I know it’s early, but anytime you face the three time defending division champs, it’s an important series. And the Sox came out on top, bouncing back from that horrible loss on Thursday.
El Duque was awesome. Seven innings, one run and only six hits with five strikeouts. Hermanson then sealed the deal by throwing the final two, shutting out the Twins and striking out three.
The big inning for the Sox was the sixth. Paul Konerko hit a solo shot, and the two batters later, Aaron Rowand hit a two run shot to put the Sox up 4-1. They added a run in the seventh, but didn’t end up needing.
If you’d have asked me if I’d take the Sox being 3-1 at this stage with their current schedule, I was would have said absolutely.
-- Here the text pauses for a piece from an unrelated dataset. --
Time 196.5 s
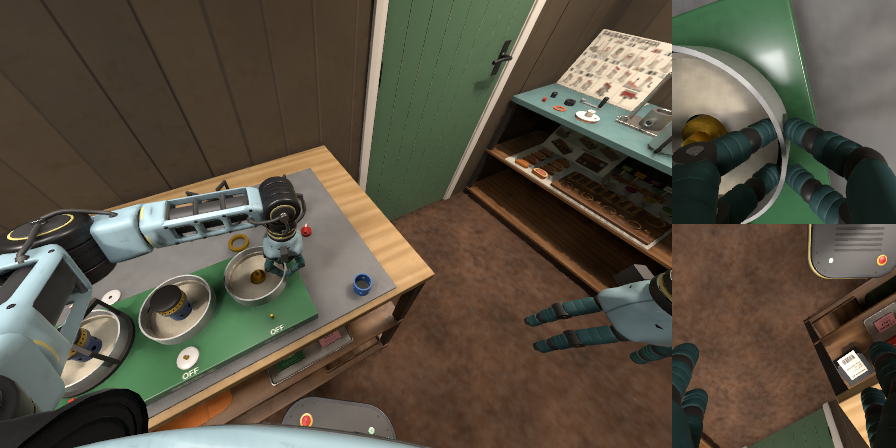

But they’re coming up on Radke then Santana, so a series win still isn’t a given.
It’s funny how when you blog, and you’re paying attention to a game, the story begins formulating in your mind. While I couldn’t watch this game, I was at least able to follow it by flipping over to Yahoo now and then to see what was happening.
And for most of the game, nothing was happening for the Sox. They were down 2-0 most of the game and the Indians tacked on what looked like an insurance run in the ninth. But the White Sox wouldn’t stay down as Paul Konerko and Jermaine Dye hit back-to-back homers to tie, and Juan Uribe later drove in Aaron Rowand to win it.
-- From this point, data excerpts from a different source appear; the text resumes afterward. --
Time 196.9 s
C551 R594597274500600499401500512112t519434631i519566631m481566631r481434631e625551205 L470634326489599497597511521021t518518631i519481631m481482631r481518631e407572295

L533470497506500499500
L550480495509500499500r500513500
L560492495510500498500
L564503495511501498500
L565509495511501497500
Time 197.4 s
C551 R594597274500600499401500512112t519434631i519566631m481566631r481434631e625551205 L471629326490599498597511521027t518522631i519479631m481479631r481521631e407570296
So the Sox are 2-0 and they already stand as the only undefeated team in the division. Maybe all those fourth place predictions were a little premature.
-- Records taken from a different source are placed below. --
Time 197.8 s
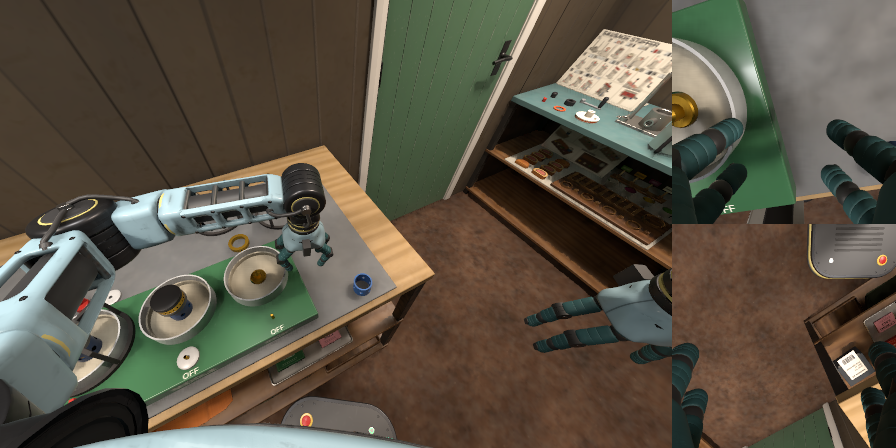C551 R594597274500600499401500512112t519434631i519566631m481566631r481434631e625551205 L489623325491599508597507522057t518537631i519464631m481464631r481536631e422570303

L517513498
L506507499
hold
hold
Part of the problem with living in parts unknown is you don’t get to see a lot of your team’s home games. You can check out who’s playing on ESPN in your hotel room now and then, but this hotel doesn’t have WGN so I don’t get to see my Sox play too often. I was working this afternoon anyway, but I was closely watching updates of the game on the net.
And what a game. Despite only getting five hits, the White Sox squeaked by the Indians 1-0. Mark Buehrle was about as stingy as you can get, giving up only two hits and a walk through eight innings. Aaron Rowand’s RBI single in the seventh was the sole run the Sox needed to win the game.
So I guess Guillen’s one base at a time strategy will work, as long as we get near perfect pitching. Hopefully Wednesday the Sox will be able to get the bats going and take Millwood out of the game early.
No story had me more worried then the stress fracture turned stress point turned non-issue then what happened to Mark Buehrle. Even with the addition of guys like Orlando Hernandez and Freddy Garcia, Buehrle remains the ace, and according to this story, he’s ready to go for opening day. Great news.
In other news, Chris Widger won the job of being the back up catcher. He hit .250 in 36 at bats.
And finally, MLB.com has their preview of the Sox, including their projected lineup and rotation.